Study Objectives: Polysomnographic study evaluating the efficacy of ropinirole for the treatment of patients with restless legs syndrome (RLS) suffering from periodic leg movements in sleep (PLMS). Design: Double-blinded, placebo-controlled, parallel-group study. Setting: 15 tertiary referral centers in the USA. Participants: 65 patients with RLS and PLMS. Interventions: Ropinirole (0.25-4.0 mg per day) or placebo for 12 weeks. Measurements and Results: Data from 59 patients were included in the primary endpoint analysis. PLMS per hour decreased more with ropinirole (48.5 to 11.8), compared with placebo (35.7 to 34.2; adjusted treatment difference: -27.2; 95% confidence interval [CI]: -39.1.-15.4; P < .0001). Periodic limb movements with arousal per hour decreased from 7.0 to 2.5 with ropinirole but increased from 4.2 to 6.0 with placebo (adjusted treatment difference: -4.3, 95% CI: -7.6.-1.1; P = .0096).
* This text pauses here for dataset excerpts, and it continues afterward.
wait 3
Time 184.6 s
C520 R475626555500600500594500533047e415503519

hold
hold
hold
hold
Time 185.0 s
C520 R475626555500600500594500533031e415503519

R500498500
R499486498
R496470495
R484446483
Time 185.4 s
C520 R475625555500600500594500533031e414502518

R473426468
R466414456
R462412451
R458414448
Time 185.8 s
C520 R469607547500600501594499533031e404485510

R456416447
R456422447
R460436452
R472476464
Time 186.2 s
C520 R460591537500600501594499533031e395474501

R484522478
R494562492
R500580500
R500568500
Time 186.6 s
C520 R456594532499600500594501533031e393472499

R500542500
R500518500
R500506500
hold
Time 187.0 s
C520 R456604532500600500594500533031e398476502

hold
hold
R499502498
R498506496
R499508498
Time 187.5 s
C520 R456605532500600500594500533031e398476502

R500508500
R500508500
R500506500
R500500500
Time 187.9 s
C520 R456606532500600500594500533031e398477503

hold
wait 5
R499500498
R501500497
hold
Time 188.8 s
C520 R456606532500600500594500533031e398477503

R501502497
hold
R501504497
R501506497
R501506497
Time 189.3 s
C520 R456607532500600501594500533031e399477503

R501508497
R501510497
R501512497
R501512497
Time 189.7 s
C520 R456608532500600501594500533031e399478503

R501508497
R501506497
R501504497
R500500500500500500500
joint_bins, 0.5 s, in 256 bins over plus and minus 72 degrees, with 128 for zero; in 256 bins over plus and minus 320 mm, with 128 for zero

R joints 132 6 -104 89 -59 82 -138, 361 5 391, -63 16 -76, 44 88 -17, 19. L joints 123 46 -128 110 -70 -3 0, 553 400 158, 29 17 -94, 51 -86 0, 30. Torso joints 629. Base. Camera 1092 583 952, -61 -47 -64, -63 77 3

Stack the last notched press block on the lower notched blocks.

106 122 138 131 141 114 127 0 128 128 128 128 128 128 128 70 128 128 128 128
Periodic limb movements while awake per hour decreased from 56.5 to 23.6 with ropinirole but increased from 46.6 to 56.1 with placebo (adjusted treatment difference: -39.5; 95% CI: -56.9.-22.1; P < .0001). Ropinirole treatment significantly improved patients' ability to initiate sleep (P < .05) and the amount of Stage 2 sleep compared with placebo (P < .01). No serious adverse events occurred in either group. Conclusions: Ropinirole is effective in the treatment of both the sleep and waking symptoms of RLS.